Trotsky, though, had been used to dangerous enemies since his early days as a student revolutionary in Russia. The czarist government had twice exiled him to Siberia for his Marxist beliefs. In between, the man born Lev Davidovich Bronshtein had escaped to London on a forged British passport, under the name Leon Trotsky, and met fellow revolutionary Vladimir Lenin. During the Russian Revolution of 1917, he plotted a coup of the provisional government with Lenin and formed the Red Army, which defeated the anti-Bolshevik White Army in the ensuing civil war.
Trotsky appeared to be Lenin’s natural successor, but he lost a power struggle to Stalin following the Soviet leader’s death in 1924. Trotsky became increasingly critical of Stalin’s totalitarian tactics, and his belief in a permanent global proletarian revolution ran counter to his rival’s thought that it was possible to have communism survive in the Soviet Union alone. Sensing a threat to his power, the Soviet dictator expelled Trotsky from the Politburo and the Communist Party before exiling him to present-day Kazakhstan and banishing him from the country altogether in 1929. After a four-year stay in Turkey and brief stops in France and Norway, Trotsky received asylum in Mexico in 1936.

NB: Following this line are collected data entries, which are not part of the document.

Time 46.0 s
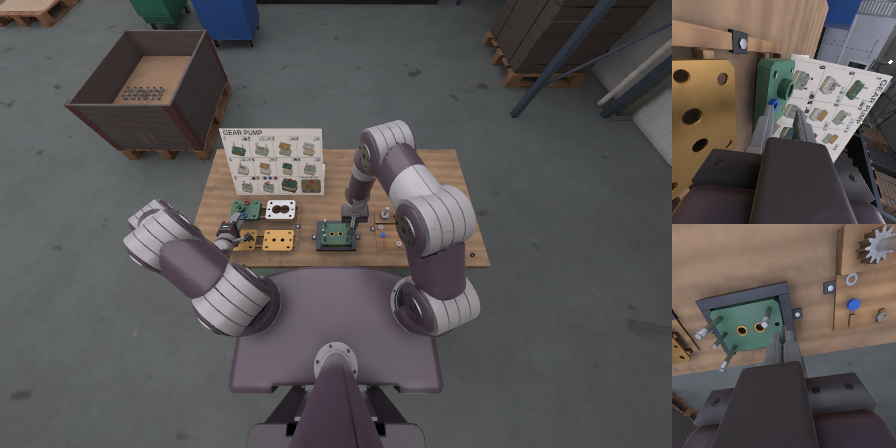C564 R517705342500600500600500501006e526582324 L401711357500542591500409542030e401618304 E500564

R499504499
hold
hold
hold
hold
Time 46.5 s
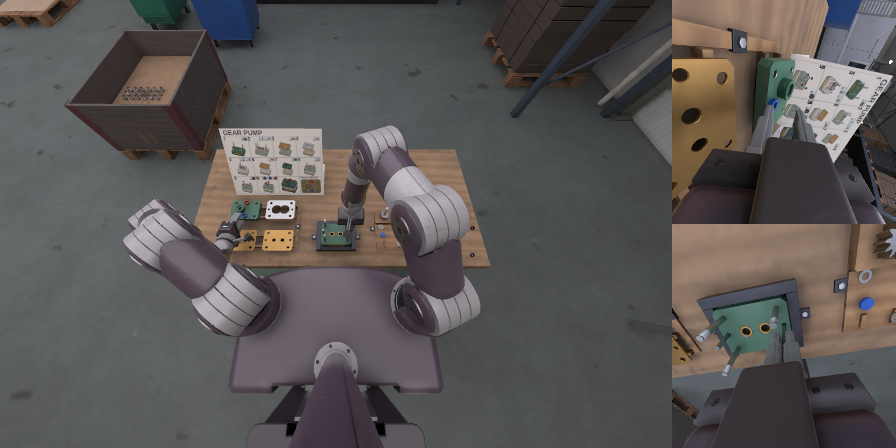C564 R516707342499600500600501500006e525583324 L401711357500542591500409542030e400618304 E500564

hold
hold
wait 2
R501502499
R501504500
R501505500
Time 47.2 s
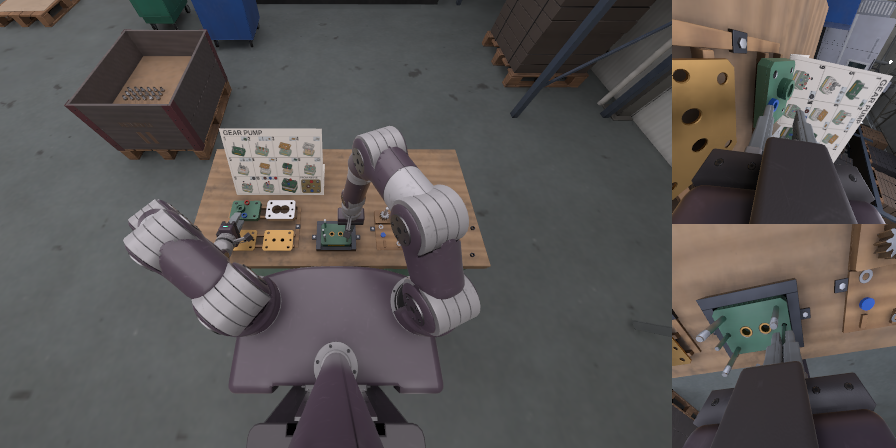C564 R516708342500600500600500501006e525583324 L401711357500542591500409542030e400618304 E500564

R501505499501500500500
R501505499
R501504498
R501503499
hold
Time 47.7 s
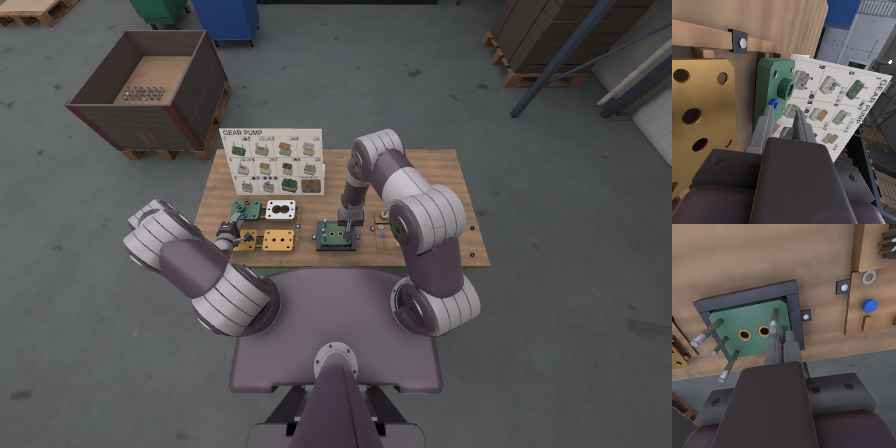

The exiled dissident settled in Mexico City’s leafy Coyoacan neighborhood and held court with American and Mexican supporters—as well as carried on an affair with painter Frida Kahlo—while organizing the Fourth International to fight against both capitalism and Stalinism. Trotsky may have been out of Stalin’s sight, but he was never out of his mind. As the outspoken exile continued to castigate his foe, Trotsky was found guilty of treason by a show court and condemned to death.
In the early morning hours of May 24, 1940, a group of 20 gunmen stormed Trotsky’s walled compound to carry out the sentence. They sprayed the house with bullets but missed their target before they were forced to retreat. The political pariah’s bodyguards, mostly young American Trotskyites, expected the next attack would come from a bomb, so they heightened the compound’s exterior walls, bricked over windows and added watchtowers with money provided by wealthy American benefactors. “Thanks to the efforts of the North American friends, our peaceful suburban house is now being transformed, week by week, into a fortress—and at the same time into a prison,” Trotsky wrote to one of his backers.

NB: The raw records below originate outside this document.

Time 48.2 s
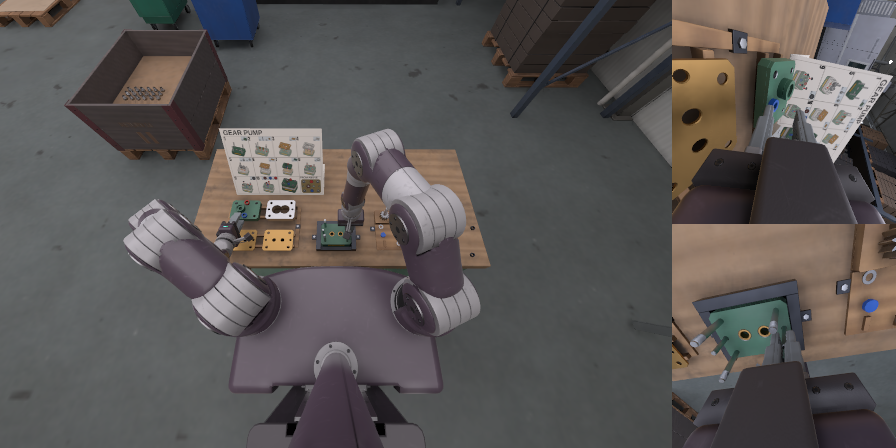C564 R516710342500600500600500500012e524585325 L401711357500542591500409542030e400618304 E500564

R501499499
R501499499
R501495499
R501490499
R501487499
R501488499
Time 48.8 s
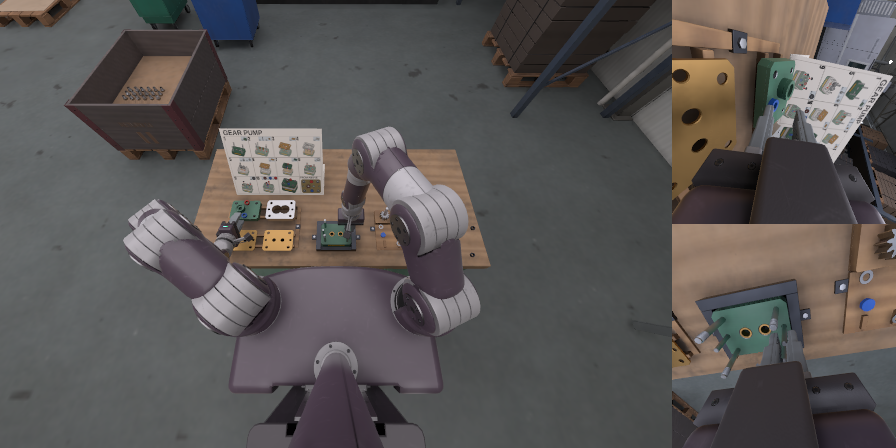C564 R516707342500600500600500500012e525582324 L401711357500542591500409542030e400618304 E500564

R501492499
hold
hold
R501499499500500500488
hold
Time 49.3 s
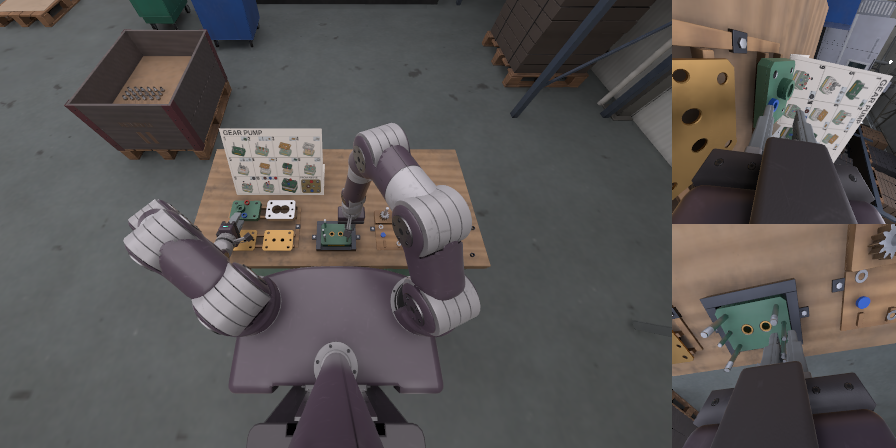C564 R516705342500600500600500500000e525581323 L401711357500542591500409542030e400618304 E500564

Now, nearly three months later as the hunted man scattered food for his pet bunnies on an August afternoon, his guards continued work connecting a powerful siren on the roof when they noticed a familiar face at the compound’s gates. Frank Jacson had been a frequent caller in recent weeks. The boyfriend of a Trotsky confidante from Brooklyn named Sylvia Ageloff, Jacson was thought of as one of the family by the guards.